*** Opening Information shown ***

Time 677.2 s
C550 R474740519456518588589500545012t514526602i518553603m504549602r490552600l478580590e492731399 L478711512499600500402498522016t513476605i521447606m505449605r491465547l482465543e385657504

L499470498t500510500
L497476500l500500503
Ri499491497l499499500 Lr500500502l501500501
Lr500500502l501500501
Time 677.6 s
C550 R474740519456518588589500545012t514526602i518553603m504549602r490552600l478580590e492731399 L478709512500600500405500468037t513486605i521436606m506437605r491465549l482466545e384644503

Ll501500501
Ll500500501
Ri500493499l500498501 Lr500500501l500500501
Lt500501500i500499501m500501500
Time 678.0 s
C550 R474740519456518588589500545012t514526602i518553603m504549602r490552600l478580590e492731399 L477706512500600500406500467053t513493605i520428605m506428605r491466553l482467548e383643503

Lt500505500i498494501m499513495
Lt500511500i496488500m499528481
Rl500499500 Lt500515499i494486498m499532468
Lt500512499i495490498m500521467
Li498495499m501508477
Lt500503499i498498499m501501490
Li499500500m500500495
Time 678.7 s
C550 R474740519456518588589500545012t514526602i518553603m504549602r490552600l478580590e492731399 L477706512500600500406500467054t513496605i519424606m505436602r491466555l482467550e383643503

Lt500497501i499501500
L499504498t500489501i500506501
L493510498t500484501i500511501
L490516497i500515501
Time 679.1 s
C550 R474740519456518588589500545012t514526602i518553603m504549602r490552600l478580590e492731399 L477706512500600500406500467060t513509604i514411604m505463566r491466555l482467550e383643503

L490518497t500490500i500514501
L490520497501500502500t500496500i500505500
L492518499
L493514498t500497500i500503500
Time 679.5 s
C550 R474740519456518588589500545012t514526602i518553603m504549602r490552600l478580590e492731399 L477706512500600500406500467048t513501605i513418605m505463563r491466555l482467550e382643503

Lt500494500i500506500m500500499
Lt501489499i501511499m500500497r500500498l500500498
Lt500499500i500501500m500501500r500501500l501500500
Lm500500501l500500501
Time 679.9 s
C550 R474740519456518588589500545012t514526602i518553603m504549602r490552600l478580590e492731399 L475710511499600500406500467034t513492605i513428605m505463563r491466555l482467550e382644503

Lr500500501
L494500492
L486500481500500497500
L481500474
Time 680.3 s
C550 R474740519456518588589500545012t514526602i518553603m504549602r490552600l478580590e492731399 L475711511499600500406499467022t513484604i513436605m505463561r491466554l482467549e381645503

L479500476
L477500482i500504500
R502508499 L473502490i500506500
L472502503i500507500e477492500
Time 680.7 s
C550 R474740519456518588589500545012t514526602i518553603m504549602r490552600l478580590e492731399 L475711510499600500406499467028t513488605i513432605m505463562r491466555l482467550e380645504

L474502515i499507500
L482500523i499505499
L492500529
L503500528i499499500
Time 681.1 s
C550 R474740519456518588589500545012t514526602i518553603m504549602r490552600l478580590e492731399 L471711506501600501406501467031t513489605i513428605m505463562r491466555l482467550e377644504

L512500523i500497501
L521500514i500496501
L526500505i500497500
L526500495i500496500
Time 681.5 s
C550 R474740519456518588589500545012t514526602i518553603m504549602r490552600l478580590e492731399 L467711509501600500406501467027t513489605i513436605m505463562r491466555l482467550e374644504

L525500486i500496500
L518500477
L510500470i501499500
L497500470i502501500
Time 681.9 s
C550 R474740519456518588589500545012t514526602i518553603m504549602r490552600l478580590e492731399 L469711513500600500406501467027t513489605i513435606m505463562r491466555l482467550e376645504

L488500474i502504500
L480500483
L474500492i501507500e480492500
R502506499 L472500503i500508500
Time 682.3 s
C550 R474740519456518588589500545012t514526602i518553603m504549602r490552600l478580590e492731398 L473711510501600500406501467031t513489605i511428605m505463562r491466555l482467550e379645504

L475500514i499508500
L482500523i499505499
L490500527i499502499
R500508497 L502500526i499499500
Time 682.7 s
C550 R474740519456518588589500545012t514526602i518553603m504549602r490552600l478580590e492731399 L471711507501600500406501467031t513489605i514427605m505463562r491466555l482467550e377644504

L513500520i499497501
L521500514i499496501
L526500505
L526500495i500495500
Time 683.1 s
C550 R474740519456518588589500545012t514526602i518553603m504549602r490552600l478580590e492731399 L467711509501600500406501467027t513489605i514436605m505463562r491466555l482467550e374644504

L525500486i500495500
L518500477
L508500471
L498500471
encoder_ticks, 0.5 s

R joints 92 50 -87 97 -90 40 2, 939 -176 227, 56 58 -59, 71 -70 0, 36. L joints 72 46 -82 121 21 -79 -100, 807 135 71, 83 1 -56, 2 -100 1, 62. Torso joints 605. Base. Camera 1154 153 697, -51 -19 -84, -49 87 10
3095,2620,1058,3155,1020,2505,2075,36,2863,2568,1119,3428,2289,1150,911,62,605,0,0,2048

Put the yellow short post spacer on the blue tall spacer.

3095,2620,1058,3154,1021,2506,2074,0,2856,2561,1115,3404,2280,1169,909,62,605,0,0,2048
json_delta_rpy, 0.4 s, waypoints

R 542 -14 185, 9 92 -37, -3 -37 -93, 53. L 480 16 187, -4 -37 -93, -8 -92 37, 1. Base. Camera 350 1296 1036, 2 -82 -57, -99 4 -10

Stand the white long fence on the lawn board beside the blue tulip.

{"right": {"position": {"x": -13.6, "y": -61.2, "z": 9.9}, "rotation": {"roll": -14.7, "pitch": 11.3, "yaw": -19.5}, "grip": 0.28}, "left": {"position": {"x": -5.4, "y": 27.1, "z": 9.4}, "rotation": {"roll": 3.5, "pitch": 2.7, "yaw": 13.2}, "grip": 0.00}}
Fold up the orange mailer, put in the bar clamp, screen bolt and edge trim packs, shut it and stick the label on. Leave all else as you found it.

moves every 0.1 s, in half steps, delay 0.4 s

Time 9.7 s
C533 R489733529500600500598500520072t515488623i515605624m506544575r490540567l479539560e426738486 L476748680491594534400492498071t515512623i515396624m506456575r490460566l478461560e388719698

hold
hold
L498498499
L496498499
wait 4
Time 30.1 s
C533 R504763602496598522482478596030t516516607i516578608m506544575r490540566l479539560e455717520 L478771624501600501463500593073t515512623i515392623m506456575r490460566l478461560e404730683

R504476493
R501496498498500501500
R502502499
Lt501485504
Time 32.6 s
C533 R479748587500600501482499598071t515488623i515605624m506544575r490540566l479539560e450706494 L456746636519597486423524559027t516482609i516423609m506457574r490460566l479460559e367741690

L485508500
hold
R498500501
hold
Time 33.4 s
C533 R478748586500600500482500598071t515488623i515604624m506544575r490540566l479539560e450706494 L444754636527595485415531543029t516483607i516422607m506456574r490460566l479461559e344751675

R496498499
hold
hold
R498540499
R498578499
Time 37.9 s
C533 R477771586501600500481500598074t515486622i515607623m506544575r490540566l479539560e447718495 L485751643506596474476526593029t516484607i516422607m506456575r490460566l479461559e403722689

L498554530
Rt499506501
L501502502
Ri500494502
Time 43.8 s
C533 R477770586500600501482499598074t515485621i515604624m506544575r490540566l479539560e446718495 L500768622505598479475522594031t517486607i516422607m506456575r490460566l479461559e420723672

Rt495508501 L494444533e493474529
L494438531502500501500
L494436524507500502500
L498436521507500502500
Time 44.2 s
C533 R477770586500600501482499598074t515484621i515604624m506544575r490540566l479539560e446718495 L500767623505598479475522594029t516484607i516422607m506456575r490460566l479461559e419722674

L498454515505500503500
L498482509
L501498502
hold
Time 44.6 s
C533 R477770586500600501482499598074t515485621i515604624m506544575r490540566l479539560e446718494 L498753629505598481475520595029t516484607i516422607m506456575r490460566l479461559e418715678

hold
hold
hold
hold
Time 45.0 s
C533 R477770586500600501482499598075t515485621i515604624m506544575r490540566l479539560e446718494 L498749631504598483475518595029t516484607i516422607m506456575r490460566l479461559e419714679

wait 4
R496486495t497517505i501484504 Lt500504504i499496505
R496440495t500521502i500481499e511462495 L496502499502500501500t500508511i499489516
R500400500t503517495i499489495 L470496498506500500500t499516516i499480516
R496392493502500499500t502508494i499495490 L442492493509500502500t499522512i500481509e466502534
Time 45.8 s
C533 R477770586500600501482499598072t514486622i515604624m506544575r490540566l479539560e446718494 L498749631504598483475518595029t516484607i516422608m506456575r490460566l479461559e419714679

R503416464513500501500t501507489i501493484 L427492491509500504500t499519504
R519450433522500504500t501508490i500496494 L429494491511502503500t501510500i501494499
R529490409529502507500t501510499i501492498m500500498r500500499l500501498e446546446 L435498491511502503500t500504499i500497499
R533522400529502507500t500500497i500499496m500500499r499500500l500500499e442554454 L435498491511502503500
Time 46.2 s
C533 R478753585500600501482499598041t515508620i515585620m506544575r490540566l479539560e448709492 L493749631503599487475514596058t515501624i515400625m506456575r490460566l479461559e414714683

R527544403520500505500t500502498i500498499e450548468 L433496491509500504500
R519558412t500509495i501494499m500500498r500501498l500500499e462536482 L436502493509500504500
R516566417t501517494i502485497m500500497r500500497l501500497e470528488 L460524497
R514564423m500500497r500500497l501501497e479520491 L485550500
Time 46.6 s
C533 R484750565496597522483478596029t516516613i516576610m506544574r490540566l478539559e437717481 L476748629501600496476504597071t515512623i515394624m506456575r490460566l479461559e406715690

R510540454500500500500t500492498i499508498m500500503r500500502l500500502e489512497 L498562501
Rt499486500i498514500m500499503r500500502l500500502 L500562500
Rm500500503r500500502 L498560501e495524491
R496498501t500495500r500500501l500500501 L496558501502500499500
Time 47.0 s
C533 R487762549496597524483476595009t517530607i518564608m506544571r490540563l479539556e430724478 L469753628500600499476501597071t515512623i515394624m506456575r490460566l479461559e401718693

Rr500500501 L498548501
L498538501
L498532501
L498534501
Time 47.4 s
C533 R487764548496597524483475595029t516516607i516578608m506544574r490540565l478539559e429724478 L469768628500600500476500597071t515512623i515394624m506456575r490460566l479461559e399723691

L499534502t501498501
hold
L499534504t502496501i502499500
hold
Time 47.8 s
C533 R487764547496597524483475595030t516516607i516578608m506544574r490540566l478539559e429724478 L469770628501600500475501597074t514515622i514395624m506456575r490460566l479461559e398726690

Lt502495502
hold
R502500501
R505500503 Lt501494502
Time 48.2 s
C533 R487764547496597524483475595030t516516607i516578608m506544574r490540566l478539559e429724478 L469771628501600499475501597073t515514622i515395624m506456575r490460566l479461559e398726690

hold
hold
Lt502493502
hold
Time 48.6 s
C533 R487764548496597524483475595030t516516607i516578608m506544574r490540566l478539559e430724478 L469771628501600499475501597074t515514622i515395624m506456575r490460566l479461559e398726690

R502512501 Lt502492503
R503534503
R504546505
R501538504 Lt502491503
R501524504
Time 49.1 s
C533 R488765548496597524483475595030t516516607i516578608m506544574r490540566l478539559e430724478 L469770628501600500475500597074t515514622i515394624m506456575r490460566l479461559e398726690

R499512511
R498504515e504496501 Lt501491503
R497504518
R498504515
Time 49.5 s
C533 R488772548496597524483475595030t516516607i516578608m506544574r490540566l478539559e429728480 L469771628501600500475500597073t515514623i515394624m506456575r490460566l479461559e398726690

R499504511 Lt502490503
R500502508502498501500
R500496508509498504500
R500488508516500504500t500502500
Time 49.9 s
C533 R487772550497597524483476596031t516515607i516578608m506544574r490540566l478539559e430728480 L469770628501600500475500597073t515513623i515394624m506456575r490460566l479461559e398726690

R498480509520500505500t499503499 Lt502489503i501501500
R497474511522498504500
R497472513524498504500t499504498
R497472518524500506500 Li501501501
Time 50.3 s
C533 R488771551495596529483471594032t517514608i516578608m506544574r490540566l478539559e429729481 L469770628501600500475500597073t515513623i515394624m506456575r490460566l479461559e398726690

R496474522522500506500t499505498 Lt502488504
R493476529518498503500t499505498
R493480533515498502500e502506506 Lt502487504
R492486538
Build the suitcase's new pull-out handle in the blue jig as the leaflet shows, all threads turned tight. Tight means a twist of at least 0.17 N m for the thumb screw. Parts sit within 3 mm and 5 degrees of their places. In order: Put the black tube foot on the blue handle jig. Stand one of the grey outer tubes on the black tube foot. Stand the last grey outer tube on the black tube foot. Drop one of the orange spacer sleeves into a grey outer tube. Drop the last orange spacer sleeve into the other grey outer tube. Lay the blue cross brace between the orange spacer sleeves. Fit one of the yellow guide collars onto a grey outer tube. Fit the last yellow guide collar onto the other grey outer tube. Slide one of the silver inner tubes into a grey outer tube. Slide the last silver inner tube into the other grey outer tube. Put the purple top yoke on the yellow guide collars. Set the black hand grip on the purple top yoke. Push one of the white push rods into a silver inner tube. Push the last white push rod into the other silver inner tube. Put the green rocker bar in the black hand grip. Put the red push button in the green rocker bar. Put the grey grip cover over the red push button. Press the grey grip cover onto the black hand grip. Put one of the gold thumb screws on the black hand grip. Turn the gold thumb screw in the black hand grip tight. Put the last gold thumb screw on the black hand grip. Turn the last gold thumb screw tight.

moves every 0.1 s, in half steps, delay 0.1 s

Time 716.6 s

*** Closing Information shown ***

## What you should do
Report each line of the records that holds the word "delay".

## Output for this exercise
moves every 0.1 s, in half steps, delay 0.4 s
moves every 0.1 s, in half steps, delay 0.1 s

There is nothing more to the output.